Crate persian_rug

Expand description

This crate provides a framework for managing arbitrary mutable graphs of objects that link to one another. This is a pattern which is difficult to replicate in Rust, because of the ownership model, but is common in the wider software ecosystem.

Overview and motivation

In the case where you have truly arbitrary graphs, most of an object’s dependencies cannot be usefully represented as being owned by that object. For example, consider two types, Foo and Bar:

struct Foo {
    bars: Vec<Bar>
}

struct Bar {
    my_special_foo: Option<Foo>
}

If no one Foo is the sole owner of a Bar (each Foo holds a subset of available Bars), and no one Bar is the sole owner of any given Foo (the same Foo could be special for multiple Bars), then we end up with multiple copies of every object in this representation, and maintaining consistency is likely to be difficult.

We might next try to use reference counting smart pointers for the links between objects, but neither Rc nor Arc gives us mutability on its own. If we then consider using Mutex to provide mutability, we end up with something like this:

use std::sync::{Arc, Mutex};

struct Foo {
    bars: Vec<Arc<Mutex<Bar>>>
}

struct Bar {
    my_special_foo: Option<Arc<Mutex<Foo>>>
}

in which each object is individually lockable to permit mutation. But there is no meaningful lock order here, and deadlock is all but assured.

The approach taken in this crate is to store everything inside one container (a Context) which gives a single location for locking. Only the Context has ownership of data, everything else is granted a Proxy which can be resolved using the Context into a reference to the real object. We use attribute macros to remove most of the boilerplate: contextual matches a type to its owner, and persian_rug builds a suitable owner.

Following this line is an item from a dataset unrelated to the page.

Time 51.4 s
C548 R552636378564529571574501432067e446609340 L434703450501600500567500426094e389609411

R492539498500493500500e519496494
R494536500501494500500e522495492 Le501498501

That means the example using this crate looks like this:

use persian_rug::{contextual, persian_rug, Proxy};

#[contextual(MyRug)]
struct Foo {
  bars: Vec<Proxy<Bar>>
}

#[contextual(MyRug)]
struct Bar {
  my_special_foo: Option<Proxy<Foo>>
}

#[persian_rug]
struct MyRug(#[table] Foo, #[table] Bar);

We will need to have an instance of MyRug available whenever we want to read the contents of a Foo or a Bar. If we have a mutable reference to the context, we can change any Foo or Bar we wish.

The Persian Rug

A Context provides the ability to insert, retrieve and iterate over items by type. It can only support one collection of items per type.

Please note: this crate does not support deletion of objects at present.

use persian_rug::{contextual, persian_rug, Context, Proxy, Table};

#[contextual(C)]
struct Foo<C: Context> {
  _marker: core::marker::PhantomData<C>,
  pub a: i32,
  pub friend: Option<Proxy<Foo<C>>>
}

impl<C: Context> Foo<C> {
  pub fn new(a: i32, friend: Option<Proxy<Foo<C>>>) -> Self {
    Self { _marker: Default::default(), a, friend }
  }
}

#[persian_rug]
struct Rug(#[table] Foo<Rug>);

let mut r = Rug(Table::new());
let p1 = r.add( Foo::new(1, None) );
let p2 = r.add( Foo::new(2, Some(p1)) );
let p3 = r.add( Foo::new(3, Some(p2)) );
r.get_mut(&p1).friend = Some(p3);

Context read access is provided to implementations of Accessor whose context matches. Shared references to the context are accessors, as are Arcs, MutexGuards and RwLockReadGuards.

Write access is provided to implementations of Mutator whose context matches. Exclusive references to the context are mutators, as are MutexGuards and RwLockWriteGuards. If you enable the clone-replace feature, you can also use MutateGuards for this.

To prevent accidental misuse, each participating type must declare its context by implementing Contextual, and can only belong to one context. This apparent restriction is easily lifted by making the context a generic parameter of the participating type. The constraints attribute can help with the boilerplate needed to use generic parameters in this way.